Laujon, ancêtre des Dabadie et autres Roda-Gil,
avait, on l’aura compris, la plume facile. On le découvre, on le fredonne – la
musique est notée – en feuilletant les trois volumes qui forment ses A propos de société ou chansons suivis
des A propos de la folie ou
chansons grotesques, grivoises et annonces de parade. Souvent, en
préambule des chansons qui y figurent, le parolier raconte où, quand, comment
et pourquoi elles furent composées. Combien de fois apprend-on que c’est en
quatrième vitesse, sur le coin d’une table qu’il se mit à l’œuvre.

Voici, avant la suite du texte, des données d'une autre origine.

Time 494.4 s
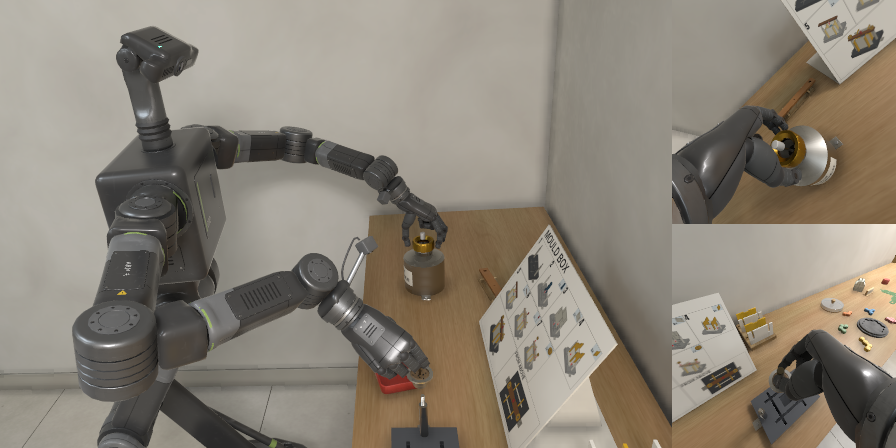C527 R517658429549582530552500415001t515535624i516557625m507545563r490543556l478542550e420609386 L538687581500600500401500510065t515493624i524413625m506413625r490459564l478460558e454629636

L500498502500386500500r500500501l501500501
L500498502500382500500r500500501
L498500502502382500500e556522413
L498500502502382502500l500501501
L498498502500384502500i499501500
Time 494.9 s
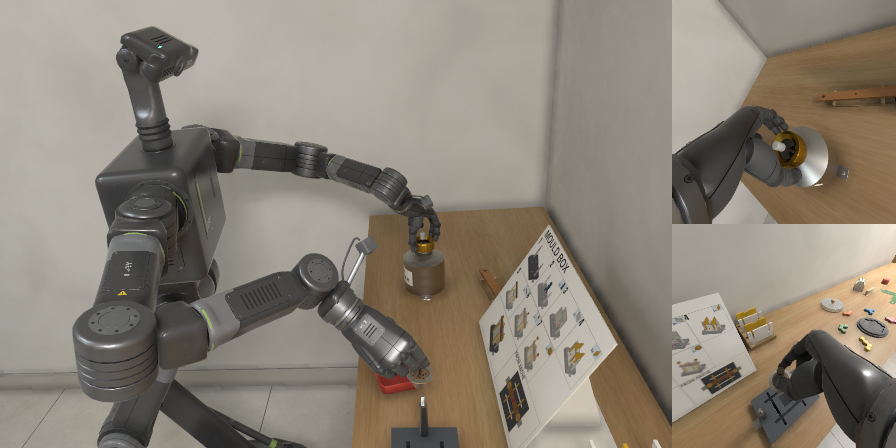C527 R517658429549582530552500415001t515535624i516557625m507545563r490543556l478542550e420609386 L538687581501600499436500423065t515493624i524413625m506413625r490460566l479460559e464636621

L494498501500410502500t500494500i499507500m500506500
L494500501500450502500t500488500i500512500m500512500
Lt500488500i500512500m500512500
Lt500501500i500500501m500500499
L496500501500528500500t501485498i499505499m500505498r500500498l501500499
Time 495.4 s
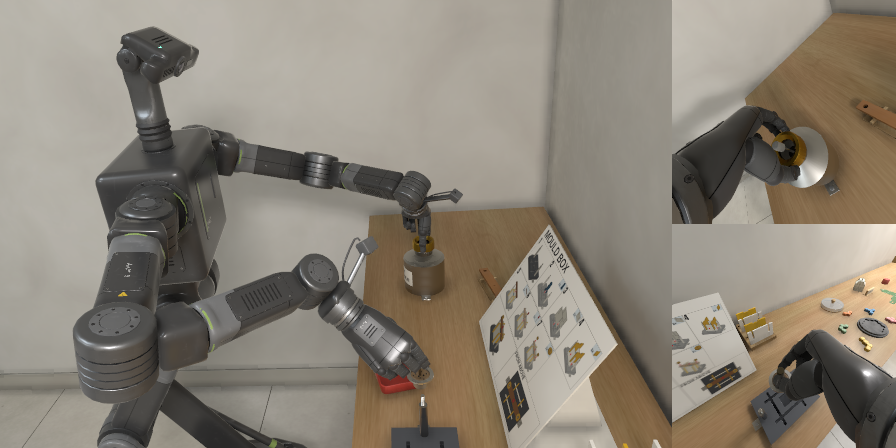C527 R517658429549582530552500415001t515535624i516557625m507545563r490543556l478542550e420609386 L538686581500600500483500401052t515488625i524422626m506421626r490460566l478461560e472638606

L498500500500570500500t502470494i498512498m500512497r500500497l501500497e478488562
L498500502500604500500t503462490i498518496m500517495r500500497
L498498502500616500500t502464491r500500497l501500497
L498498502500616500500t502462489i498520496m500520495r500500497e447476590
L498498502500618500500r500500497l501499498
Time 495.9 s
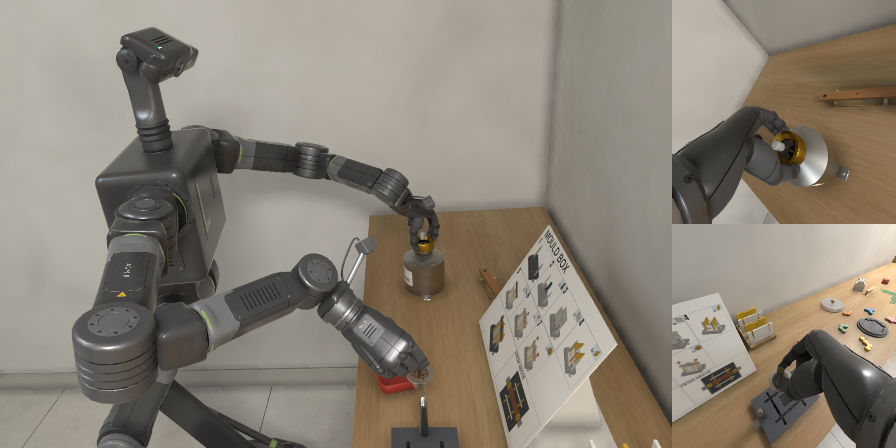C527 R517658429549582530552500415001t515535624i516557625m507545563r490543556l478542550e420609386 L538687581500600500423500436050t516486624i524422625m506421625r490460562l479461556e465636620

C’est
systématiquement entre le retour de chasse et le dîner que furent écrits les
couplets destinés à être chantés entre la poire et le fromage. Un seul
exemple : Laujon assure que les couplets de
sa Chasse heureuse qui,
selon lui, « a le
petit mérite de l’à propos et une légère teinte de gaîté »
furent écrits à la diable comme il
le raconte ainsi : « à peine avais-je eu le temps
de les écrire (puisque je n’avais fini mon dernier couplet qu’à table)
que je dus l’entonner car cet impromptu fait à loisir,
je m’étais presque engagé à le
chanter au dîner. »
Que Berny soit béni
S’il fut, n’en doutons pas, un fin courtisan, s’il sut feindre et se composer
à l’occasion une mine de circonstance, Laujon n’eut pas de grand effort à faire
pour se montrer enthousiaste à l’endroit de Diane. On apprend, de l'aveu même du parolier, qu’il était chasseur, et pas qu’un peu encore. Lors de sa rencontre
avec le comte de Clermont, alors que les habitués de Berny lui racontaient que
« l’on y jouait la comédie, la parade, qu’on y entendait d’excellents
concerts, [il reconnut que ce qui l’affecta le plus était] qu’au moins deux
fois la semaine, ils allaient le matin à la chasse. Il le confessa dans ses
souvenirs avec beaucoup de vivacité : « “À la chasse, m’écriai-je, vous allez à
la chasse messieurs ! Ah que vous êtes heureux, j’en raffole moi !”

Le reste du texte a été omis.